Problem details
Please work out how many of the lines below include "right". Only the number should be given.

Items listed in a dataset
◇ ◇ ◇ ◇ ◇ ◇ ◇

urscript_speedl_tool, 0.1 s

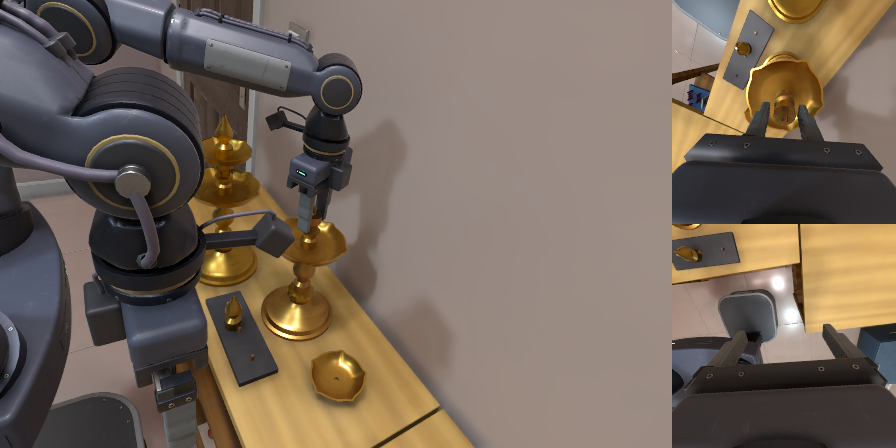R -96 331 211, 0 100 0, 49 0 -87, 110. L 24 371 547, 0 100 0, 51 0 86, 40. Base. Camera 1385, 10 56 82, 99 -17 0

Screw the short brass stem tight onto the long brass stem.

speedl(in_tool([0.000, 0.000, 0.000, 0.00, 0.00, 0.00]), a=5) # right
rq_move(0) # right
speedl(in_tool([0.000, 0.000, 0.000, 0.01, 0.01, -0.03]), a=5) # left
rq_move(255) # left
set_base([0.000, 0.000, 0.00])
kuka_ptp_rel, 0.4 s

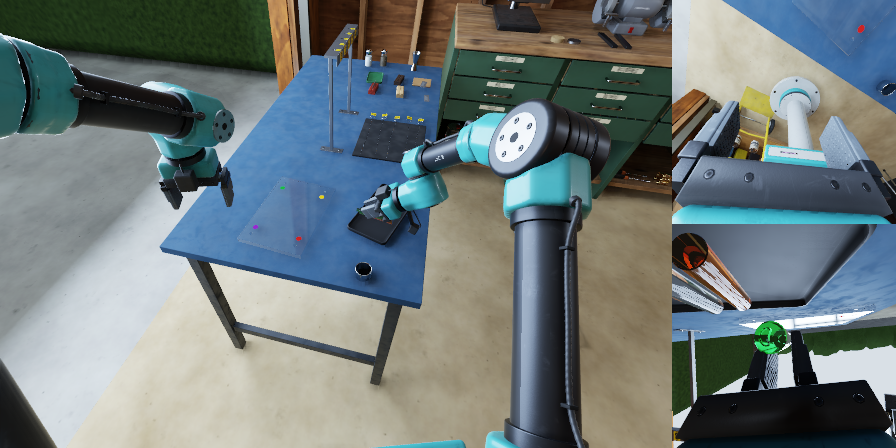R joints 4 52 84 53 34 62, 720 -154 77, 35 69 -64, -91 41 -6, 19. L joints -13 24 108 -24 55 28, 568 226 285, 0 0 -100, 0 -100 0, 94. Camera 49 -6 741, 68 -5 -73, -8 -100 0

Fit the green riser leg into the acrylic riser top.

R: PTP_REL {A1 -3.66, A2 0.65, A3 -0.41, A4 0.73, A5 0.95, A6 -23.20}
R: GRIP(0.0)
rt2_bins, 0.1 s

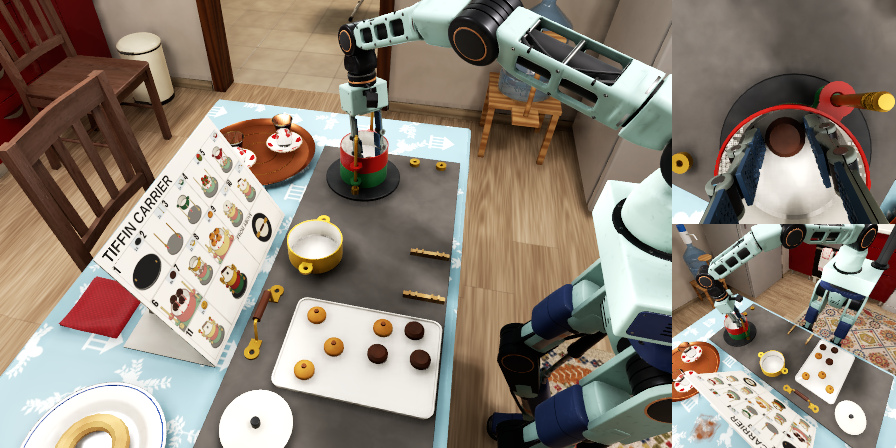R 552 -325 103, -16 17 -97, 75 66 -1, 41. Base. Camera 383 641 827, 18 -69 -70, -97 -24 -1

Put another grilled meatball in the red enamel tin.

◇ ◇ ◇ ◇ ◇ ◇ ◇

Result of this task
2